I didn’t realize it till last week, but all my life I’ve judged people’s success against those three criteria. If you have at least one of these things, you’ve got something going in your life. Got two or three? You go, girl! (Or guy. 🙂 )

But none? What are you doing with your life?

Now I’m realizing that I’m one of those people.

I’ve always expected that the closer I get to God, the closer I get to meeting a great guy and God ‘doing great things’ through me. After all, that’s what everyone tells you. ‘Run hard after God and one day you might find someone running beside you’. ‘I can do all things through Christ who strengthens me’ (Phil 4:13 NKJV). ‘God has a great plan for your life’.

All good advice, when taken the right way.

I wasn’t taking it the right way.

In my mind, a great relationship with God + His timing = dreams coming true in one way or another, even if it’s not how I expect. I’d go to ‘God stuff’ to get to know Him better, but at the same time I was scanning the room for potential husbands and dreaming up the plot of my best-selling book. Suffice to say, God usually didn’t get 100% of my focus.

But on Saturday, as I joined with a group of 20-somethings on a mountain to seek God together, a question popped into my mind.
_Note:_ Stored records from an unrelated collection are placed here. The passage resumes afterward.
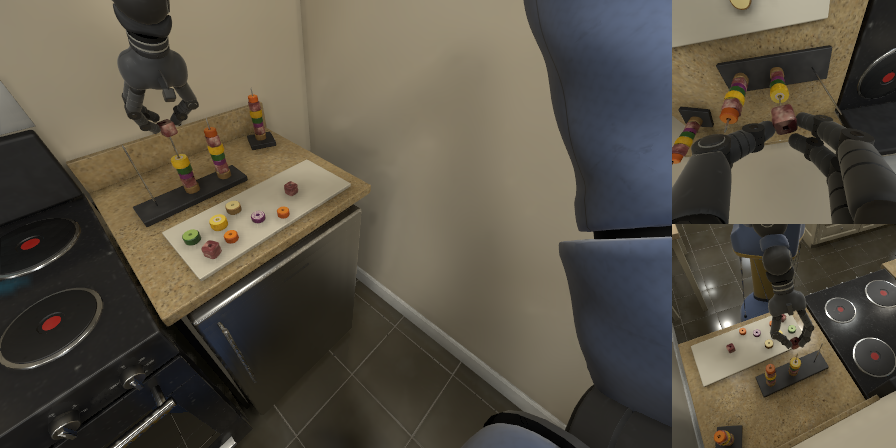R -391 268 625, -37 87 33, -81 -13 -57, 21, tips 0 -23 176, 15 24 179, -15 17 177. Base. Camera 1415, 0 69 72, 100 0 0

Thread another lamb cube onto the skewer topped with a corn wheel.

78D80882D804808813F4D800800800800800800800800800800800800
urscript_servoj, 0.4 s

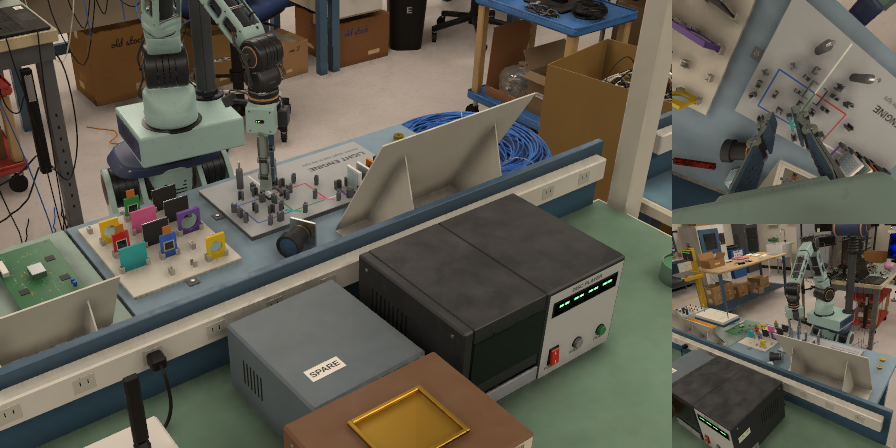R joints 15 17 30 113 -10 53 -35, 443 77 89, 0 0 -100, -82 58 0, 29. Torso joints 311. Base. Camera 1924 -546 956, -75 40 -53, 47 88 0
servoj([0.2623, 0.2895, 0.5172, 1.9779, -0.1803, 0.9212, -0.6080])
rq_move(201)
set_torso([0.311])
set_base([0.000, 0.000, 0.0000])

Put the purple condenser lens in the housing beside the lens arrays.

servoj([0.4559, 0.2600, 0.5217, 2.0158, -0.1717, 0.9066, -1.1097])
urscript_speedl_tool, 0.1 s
What if my journey with God takes me away from the path of marriage and publishing contracts?

Everything suddenly looked a whole lot less glamorous.

What if God’s great plan for me involves boring everyday stuff that no one appreciates? It might accomplish great things from His point of view, but it’ll look ho-hum on earth. There could be no recognition. No one asking how I had the faith to accomplish such a thing. No career to be proud of. And no husband—or at least not for a long time.

Am I as motivated to seek God then?

Saturday showed me some big truths about my motivations. God told me I need to be content with just Him, and trust in His plan—even if I can’t see how it all fits together.

Then on Tuesday, God drove the point home.

I had been waiting to hear back about a job I’d applied for. I really wanted it, and I thought I was going to get it. And then they gave it to someone else.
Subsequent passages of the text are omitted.